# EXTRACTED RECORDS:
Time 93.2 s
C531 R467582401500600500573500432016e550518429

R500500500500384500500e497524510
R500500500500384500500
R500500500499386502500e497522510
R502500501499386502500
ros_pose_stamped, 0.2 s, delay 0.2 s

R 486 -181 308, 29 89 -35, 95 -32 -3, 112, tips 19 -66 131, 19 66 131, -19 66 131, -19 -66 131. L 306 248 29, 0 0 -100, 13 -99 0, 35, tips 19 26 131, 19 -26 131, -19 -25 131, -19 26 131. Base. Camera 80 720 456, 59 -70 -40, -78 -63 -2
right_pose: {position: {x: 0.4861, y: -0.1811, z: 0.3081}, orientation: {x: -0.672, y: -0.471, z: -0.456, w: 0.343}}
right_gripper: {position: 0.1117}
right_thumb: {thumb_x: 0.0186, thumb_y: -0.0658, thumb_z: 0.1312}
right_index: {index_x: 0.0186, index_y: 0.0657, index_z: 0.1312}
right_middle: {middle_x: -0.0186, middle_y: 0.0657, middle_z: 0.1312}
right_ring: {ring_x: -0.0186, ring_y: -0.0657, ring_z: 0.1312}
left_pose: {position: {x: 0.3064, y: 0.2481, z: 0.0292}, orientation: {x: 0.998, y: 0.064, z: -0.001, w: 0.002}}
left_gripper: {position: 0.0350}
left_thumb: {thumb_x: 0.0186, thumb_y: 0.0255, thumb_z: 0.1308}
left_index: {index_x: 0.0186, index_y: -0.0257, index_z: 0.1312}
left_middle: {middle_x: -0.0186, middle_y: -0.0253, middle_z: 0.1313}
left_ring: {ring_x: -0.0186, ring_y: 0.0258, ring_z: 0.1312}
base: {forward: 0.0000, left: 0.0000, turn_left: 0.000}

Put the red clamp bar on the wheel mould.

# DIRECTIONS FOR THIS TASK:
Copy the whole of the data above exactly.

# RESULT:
Time 93.2 s
C531 R467582401500600500573500432016e550518429

R500500500500384500500e497524510
R500500500500384500500
R500500500499386502500e497522510
R502500501499386502500
ros_pose_stamped, 0.2 s, delay 0.2 s

R 486 -181 308, 29 89 -35, 95 -32 -3, 112, tips 19 -66 131, 19 66 131, -19 66 131, -19 -66 131. L 306 248 29, 0 0 -100, 13 -99 0, 35, tips 19 26 131, 19 -26 131, -19 -25 131, -19 26 131. Base. Camera 80 720 456, 59 -70 -40, -78 -63 -2
right_pose: {position: {x: 0.4861, y: -0.1811, z: 0.3081}, orientation: {x: -0.672, y: -0.471, z: -0.456, w: 0.343}}
right_gripper: {position: 0.1117}
right_thumb: {thumb_x: 0.0186, thumb_y: -0.0658, thumb_z: 0.1312}
right_index: {index_x: 0.0186, index_y: 0.0657, index_z: 0.1312}
right_middle: {middle_x: -0.0186, middle_y: 0.0657, middle_z: 0.1312}
right_ring: {ring_x: -0.0186, ring_y: -0.0657, ring_z: 0.1312}
left_pose: {position: {x: 0.3064, y: 0.2481, z: 0.0292}, orientation: {x: 0.998, y: 0.064, z: -0.001, w: 0.002}}
left_gripper: {position: 0.0350}
left_thumb: {thumb_x: 0.0186, thumb_y: 0.0255, thumb_z: 0.1308}
left_index: {index_x: 0.0186, index_y: -0.0257, index_z: 0.1312}
left_middle: {middle_x: -0.0186, middle_y: -0.0253, middle_z: 0.1313}
left_ring: {ring_x: -0.0186, ring_y: 0.0258, ring_z: 0.1312}
base: {forward: 0.0000, left: 0.0000, turn_left: 0.000}

Put the red clamp bar on the wheel mould.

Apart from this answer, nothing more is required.